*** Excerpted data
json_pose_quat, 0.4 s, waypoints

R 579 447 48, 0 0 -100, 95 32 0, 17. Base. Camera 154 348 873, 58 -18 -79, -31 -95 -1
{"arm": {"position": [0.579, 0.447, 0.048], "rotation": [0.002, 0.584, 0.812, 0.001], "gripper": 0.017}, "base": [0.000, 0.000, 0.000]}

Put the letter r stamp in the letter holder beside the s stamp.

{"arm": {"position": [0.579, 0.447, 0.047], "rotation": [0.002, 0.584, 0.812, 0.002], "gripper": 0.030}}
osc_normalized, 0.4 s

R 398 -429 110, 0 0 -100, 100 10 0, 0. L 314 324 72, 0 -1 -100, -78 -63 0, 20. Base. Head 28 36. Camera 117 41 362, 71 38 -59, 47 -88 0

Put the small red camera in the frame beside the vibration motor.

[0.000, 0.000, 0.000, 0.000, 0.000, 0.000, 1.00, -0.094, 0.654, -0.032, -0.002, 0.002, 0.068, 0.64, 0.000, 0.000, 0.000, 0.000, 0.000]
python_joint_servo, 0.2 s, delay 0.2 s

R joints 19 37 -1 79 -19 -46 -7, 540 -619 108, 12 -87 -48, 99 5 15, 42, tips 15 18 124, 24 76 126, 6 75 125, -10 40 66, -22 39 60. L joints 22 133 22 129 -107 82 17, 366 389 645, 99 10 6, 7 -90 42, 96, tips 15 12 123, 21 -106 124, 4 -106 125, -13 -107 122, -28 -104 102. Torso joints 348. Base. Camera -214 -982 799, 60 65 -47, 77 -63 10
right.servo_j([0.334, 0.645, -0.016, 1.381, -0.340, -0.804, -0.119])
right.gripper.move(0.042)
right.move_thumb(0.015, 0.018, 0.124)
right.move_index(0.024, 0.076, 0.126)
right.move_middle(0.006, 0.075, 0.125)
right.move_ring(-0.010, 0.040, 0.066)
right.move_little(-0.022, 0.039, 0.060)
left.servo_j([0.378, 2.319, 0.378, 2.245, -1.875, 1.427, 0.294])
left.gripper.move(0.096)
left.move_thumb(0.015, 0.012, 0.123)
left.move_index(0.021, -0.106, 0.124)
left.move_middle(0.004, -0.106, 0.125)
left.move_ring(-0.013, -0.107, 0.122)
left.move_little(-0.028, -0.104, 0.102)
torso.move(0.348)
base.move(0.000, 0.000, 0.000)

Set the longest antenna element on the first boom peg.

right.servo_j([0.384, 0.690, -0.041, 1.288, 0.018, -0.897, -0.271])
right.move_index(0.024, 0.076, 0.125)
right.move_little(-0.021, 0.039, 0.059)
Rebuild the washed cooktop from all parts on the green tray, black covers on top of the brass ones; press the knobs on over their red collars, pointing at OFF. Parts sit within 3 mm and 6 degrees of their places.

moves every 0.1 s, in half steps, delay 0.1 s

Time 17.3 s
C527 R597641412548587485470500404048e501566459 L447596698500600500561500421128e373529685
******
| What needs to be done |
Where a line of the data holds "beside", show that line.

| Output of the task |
Put the letter r stamp in the letter holder beside the s stamp.
Put the small red camera in the frame beside the vibration motor.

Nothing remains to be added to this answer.